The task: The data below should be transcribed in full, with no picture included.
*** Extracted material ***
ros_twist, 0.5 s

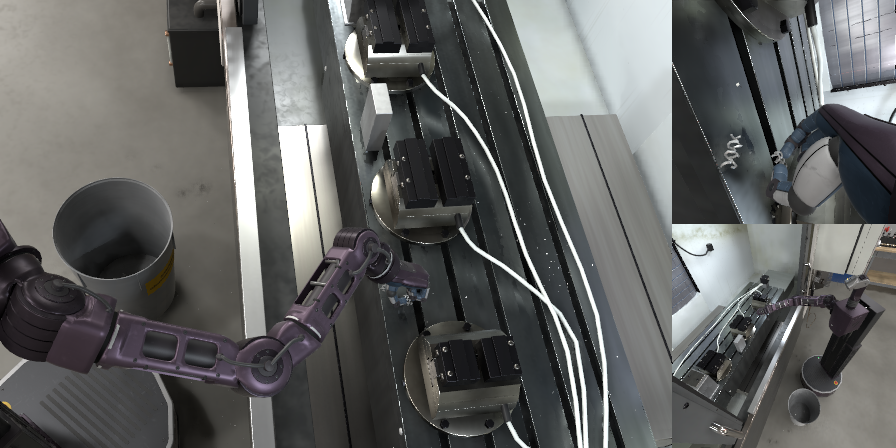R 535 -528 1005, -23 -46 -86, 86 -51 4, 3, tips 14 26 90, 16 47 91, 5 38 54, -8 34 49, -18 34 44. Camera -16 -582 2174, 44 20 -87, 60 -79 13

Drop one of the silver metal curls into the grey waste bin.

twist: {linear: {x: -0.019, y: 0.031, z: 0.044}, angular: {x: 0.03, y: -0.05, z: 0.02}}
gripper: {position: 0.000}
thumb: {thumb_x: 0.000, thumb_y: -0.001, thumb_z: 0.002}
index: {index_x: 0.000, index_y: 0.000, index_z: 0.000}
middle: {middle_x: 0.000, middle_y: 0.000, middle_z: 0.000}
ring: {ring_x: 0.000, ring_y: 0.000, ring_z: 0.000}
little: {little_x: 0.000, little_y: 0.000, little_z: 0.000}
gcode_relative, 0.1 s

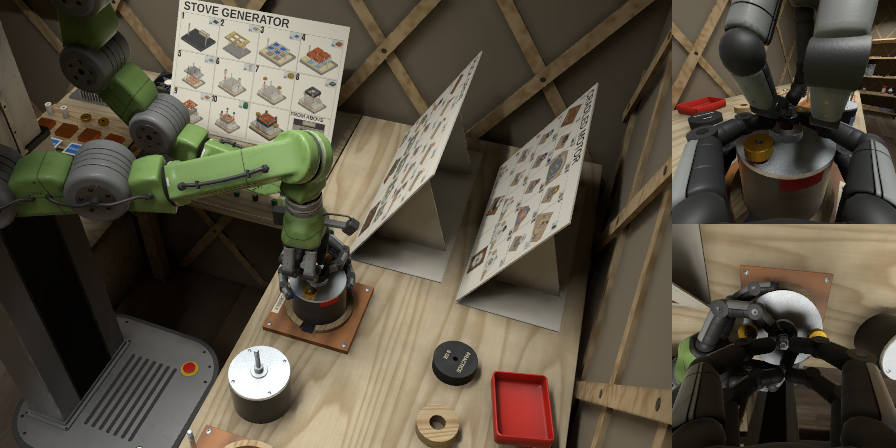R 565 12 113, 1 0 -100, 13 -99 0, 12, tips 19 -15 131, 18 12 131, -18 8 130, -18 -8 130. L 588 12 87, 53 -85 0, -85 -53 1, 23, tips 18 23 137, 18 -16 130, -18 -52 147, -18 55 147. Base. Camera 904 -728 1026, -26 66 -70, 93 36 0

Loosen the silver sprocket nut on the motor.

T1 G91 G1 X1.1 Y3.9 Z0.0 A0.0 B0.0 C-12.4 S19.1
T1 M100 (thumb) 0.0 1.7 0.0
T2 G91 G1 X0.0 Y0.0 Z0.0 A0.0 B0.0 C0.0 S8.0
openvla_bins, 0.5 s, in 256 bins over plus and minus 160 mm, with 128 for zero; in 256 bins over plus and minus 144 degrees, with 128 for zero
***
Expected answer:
ros_twist, 0.5 s

R 535 -528 1005, -23 -46 -86, 86 -51 4, 3, tips 14 26 90, 16 47 91, 5 38 54, -8 34 49, -18 34 44. Camera -16 -582 2174, 44 20 -87, 60 -79 13

Drop one of the silver metal curls into the grey waste bin.

twist: {linear: {x: -0.019, y: 0.031, z: 0.044}, angular: {x: 0.03, y: -0.05, z: 0.02}}
gripper: {position: 0.000}
thumb: {thumb_x: 0.000, thumb_y: -0.001, thumb_z: 0.002}
index: {index_x: 0.000, index_y: 0.000, index_z: 0.000}
middle: {middle_x: 0.000, middle_y: 0.000, middle_z: 0.000}
ring: {ring_x: 0.000, ring_y: 0.000, ring_z: 0.000}
little: {little_x: 0.000, little_y: 0.000, little_z: 0.000}
gcode_relative, 0.1 s

R 565 12 113, 1 0 -100, 13 -99 0, 12, tips 19 -15 131, 18 12 131, -18 8 130, -18 -8 130. L 588 12 87, 53 -85 0, -85 -53 1, 23, tips 18 23 137, 18 -16 130, -18 -52 147, -18 55 147. Base. Camera 904 -728 1026, -26 66 -70, 93 36 0

Loosen the silver sprocket nut on the motor.

T1 G91 G1 X1.1 Y3.9 Z0.0 A0.0 B0.0 C-12.4 S19.1
T1 M100 (thumb) 0.0 1.7 0.0
T2 G91 G1 X0.0 Y0.0 Z0.0 A0.0 B0.0 C0.0 S8.0
openvla_bins, 0.5 s, in 256 bins over plus and minus 160 mm, with 128 for zero; in 256 bins over plus and minus 144 degrees, with 128 for zero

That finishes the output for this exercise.